What keeps me coming back is how openly he teaches. The "Photography On Location" series takes you into the field and walks through the actual decisions behind an image, not in the abstract but in real conditions with real stakes. "Dissecting a Photo" does the same in reverse, unpacking finished work to show what made it land. Both formats reflect someone who understands the difference between showing results and sharing process.

He also covers the full arc from negative to final print, including fine art printing, zine making, and even organizing his own solo exhibition, which gives the channel a completeness that most photography creators never reach.

His videos have a way of slowing you down. You finish one and want to go outside with a camera and actually pay attention. That's a rare thing for YouTube to do.

His YouTube channel is well worth your time. Instagram too, if you want more of his Southwest work in your feed.

Bad flashes

Caleb Knueven runs Bad Flashes out of Kansas, and the channel has one of the clearest visual identities in the analog space. The name gives it away: harsh direct flash, night shooting, bold graphic light, and a punchy aesthetic that makes his images immediately recognizable. Even when he shoots in daylight or travels, that same sense of visual boldness carries through. In a space that often defaults to muted tones and soft golden hour light, it's a genuine point of difference.

Caleb Knueven Film Photography Youtube Channel
Image © Caleb Knueven

What makes the channel work beyond the look is how naturally Caleb balances personality with practical knowledge. The content is educational without feeling stiff, and he has a way of talking about film, cameras, and experimentation that makes the whole thing feel accessible and fun rather than gatekept. Whether you're just getting into film or already deep in it, the energy is the same.

His eye tends toward textured, overlooked, and slightly forgotten places. Abandoned buildings, decaying architecture, spaces with character and history. When one of his images shows up in your feed, you stop scrolling. Combined with the flash work, it creates a look that's instantly recognizable and hard to get tired of.

His background in filmmaking also gives the videos a narrative quality that sets them apart from standard how-to content. You get the sense that photography is part of a broader visual practice for him, not just a niche hobby, and that perspective shows.

And then there's Mamiyamigos, the podcast he co-hosts with Jason from Grainydays, which is an absolute must. Two people with strong opinions, genuine chemistry, and a lot to say about film photography.
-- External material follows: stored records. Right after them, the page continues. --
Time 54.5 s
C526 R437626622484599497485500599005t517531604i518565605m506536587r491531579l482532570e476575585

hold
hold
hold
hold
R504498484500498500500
Highly recommended.

Subscribe to Bad Flashes on YouTube and follow Caleb on Instagra for the kind of images you don't often see in the analog space.

Twenty channels, one community

Twenty channels, and I genuinely enjoy every single one of them. Some I've followed for years, others I came across more recently and immediately wondered where they'd been all along. What they all have in common is that they make film photography feel exciting, worth learning about, and worth showing up for.

What I love most about this list is how different each channel is. Formats, aesthetics, priorities, personalities, regions. There is no single way to shoot film, and there is no single kind of person who does it. These twenty channels are a pretty good reflection of that.

If you find one that clicks, start with the back catalogue. That's usually where the real gems are hiding. And if there's a channel you think should have made the list, I'd genuinely love to hear about it.